Assorted dumpgenerator.py failures with some Miraheze (MediaWiki 1.39.3) wikis
Titles saved at... bigforestmirahezeorg_w-20230617-titles.txt
18795 page titles loaded https://bigforest.miraheze.org/w/api.php
Getting the XML header from the API
Retrieving the XML for every page from the beginning
42 namespaces found
Trying to export all revisions from namespace 0
Trying to get wikitext from the allrevisions API and to build the XML Traceback (most recent call last):
File "dumpgenerator.py", line 2572, in <module>
main()
File "dumpgenerator.py", line 2564, in main
createNewDump(config=config, other=other)
File "dumpgenerator.py", line 2135, in createNewDump
generateXMLDump(config=config, titles=titles, session=other['session'])
File "dumpgenerator.py", line 742, in generateXMLDump
for xml in getXMLRevisions(config=config, session=session, start=start):
File "dumpgenerator.py", line 843, in getXMLRevisions
for page in arvrequest['query']['allrevisions']:
UnboundLocalError: local variable 'arvrequest' referenced before assignment
No </mediawiki> tag found: dump failed, needs fixing; resume didn't work. Exiting.
Not sure what's special about this wiki https://bigforest.miraheze.org/wiki/%ED%8A%B9%EC%88%98:%EB%B2%84%EC%A0%84
Maybe it was just an occasional error.
I tried another wiki (distrowiki.mirahrze.org) and nothing wrong happened. Maybe it's an occational error or an issue related to Python version, or something else.

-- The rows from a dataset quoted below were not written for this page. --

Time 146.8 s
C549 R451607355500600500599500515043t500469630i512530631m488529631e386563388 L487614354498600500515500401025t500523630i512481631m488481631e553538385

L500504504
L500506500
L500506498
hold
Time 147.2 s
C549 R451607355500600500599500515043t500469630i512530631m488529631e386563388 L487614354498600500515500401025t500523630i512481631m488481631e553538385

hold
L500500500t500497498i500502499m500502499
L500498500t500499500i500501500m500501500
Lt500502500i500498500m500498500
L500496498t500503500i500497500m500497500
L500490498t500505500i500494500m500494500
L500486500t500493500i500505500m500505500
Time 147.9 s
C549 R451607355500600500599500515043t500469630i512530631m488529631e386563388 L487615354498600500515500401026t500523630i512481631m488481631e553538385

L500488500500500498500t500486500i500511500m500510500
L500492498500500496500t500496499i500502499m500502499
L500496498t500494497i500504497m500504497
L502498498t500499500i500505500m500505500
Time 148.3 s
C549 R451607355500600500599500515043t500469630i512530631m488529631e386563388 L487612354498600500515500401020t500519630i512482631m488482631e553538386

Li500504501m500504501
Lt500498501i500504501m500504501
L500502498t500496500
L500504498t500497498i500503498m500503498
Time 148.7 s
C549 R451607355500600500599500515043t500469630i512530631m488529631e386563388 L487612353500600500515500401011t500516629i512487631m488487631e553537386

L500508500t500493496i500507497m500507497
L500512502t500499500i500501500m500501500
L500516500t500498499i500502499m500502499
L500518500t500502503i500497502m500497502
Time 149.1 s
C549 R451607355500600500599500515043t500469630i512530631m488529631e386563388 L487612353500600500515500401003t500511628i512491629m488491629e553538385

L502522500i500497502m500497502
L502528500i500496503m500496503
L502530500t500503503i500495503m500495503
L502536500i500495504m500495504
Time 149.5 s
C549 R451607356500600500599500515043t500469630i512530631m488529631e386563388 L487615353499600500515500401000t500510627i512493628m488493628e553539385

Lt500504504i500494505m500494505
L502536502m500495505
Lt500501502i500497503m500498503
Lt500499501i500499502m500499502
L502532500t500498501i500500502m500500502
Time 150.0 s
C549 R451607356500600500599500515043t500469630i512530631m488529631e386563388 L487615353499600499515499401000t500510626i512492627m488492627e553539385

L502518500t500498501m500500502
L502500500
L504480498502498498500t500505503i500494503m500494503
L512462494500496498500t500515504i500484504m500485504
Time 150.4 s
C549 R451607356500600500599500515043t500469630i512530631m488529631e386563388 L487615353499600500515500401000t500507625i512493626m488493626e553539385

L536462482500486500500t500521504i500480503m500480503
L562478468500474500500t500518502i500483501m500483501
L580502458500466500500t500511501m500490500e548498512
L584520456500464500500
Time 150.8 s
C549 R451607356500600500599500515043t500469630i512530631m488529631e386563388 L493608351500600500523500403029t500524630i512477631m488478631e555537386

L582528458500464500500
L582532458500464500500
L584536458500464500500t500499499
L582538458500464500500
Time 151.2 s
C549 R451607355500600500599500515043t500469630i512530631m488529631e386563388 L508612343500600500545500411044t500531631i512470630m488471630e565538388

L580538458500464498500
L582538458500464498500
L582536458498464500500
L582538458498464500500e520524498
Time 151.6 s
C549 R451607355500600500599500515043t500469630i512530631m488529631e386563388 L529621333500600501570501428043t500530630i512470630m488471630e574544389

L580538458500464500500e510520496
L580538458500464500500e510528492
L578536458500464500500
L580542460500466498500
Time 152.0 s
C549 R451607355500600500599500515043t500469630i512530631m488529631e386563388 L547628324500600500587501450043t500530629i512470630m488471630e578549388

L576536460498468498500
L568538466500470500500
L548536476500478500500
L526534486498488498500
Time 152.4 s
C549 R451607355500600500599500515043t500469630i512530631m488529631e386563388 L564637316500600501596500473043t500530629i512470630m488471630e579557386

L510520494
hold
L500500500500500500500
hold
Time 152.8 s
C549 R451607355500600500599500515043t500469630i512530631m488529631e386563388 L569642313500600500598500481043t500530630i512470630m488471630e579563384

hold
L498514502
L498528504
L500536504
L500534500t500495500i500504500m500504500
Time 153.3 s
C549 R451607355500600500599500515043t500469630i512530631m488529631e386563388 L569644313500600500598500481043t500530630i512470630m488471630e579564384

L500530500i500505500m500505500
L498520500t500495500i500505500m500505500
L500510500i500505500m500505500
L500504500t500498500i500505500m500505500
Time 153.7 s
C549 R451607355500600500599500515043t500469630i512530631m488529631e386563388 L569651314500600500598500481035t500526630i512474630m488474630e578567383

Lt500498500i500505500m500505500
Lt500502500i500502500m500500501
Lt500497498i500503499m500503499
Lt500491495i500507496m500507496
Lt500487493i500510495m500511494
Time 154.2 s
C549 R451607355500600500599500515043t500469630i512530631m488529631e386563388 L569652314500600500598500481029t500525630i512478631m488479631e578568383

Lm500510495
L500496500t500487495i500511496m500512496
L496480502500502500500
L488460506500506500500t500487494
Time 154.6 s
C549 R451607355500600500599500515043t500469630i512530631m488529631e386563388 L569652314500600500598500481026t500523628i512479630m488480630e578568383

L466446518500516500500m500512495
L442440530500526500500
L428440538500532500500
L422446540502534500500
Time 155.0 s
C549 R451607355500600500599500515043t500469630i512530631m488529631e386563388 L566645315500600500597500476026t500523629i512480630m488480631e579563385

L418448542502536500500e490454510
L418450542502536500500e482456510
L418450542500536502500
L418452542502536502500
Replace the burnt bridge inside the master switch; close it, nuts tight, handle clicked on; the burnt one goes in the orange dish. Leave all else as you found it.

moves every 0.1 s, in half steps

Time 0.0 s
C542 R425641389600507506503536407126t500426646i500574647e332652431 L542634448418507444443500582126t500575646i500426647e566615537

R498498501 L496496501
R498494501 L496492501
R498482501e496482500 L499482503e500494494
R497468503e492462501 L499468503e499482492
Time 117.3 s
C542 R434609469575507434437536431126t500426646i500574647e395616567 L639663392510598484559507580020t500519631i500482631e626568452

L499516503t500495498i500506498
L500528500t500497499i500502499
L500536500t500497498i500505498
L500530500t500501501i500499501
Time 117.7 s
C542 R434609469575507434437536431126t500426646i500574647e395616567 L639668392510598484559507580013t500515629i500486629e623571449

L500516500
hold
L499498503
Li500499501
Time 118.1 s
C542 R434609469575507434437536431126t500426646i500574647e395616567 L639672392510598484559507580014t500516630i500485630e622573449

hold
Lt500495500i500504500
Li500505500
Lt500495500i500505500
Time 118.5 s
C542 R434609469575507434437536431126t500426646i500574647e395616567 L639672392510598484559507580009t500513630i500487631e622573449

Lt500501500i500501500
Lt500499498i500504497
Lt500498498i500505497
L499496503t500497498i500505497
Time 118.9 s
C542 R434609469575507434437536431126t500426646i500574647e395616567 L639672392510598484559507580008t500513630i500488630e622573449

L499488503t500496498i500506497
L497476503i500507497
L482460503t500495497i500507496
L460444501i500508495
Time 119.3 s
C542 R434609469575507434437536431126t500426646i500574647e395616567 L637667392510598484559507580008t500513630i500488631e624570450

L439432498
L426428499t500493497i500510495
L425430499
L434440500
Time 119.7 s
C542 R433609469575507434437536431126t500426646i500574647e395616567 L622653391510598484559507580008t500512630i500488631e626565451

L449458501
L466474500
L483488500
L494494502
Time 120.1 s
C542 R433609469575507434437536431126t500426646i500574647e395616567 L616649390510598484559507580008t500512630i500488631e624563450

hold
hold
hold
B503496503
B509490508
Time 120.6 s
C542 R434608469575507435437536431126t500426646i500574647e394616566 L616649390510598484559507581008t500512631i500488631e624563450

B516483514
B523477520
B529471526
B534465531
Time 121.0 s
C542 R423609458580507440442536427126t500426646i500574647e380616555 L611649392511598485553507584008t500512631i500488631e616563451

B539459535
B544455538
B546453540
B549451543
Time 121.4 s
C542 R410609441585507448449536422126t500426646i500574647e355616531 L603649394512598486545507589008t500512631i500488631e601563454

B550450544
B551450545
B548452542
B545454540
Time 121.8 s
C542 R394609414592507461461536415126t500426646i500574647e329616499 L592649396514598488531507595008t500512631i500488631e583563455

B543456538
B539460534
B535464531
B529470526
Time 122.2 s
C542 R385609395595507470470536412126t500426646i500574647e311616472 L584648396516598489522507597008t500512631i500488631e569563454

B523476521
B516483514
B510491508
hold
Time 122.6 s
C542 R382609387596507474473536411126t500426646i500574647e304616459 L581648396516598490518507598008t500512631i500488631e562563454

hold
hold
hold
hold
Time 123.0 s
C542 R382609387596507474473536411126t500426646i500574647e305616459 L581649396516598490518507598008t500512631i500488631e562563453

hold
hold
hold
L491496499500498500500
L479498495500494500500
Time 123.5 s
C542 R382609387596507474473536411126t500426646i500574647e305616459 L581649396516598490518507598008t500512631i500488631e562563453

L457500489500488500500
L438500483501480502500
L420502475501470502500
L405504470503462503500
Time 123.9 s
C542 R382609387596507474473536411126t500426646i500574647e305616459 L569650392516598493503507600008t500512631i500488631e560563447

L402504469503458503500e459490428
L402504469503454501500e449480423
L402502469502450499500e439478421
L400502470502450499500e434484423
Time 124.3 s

I think I got an error HTTP 429, but we catch it and just proceed like nothing happened:
while True:
try:
arvrequest = site.api(http_method=config['http_method'], **arvparams)
except requests.exceptions.HTTPError as e:
if e.response.status_code == 405 and config['http_method'] == "POST":
print("POST request to the API failed, retrying with GET")
config['http_method'] = "GET"
continue
We should ideally implement a retry mechanism as we have in getXMLPage(), to avoid endless loops.
Image filenames and URLs saved at... denbagovmirahezeorg_w-20230618-images.txt
Retrieving images from "start"
Creating "./denbagovmirahezeorg_w-20230618-wikidump-2/images" directory
Traceback (most recent call last):
File "dumpgenerator.py", line 2572, in <module>
main()
File "dumpgenerator.py", line 2564, in main
createNewDump(config=config, other=other)
File "dumpgenerator.py", line 2147, in createNewDump
session=other['session'])
File "dumpgenerator.py", line 1524, in generateImageDump
r = session.get(config['api'] + u"?action=query&export&exportnowrap&titles=%s" % urllib.quote(title))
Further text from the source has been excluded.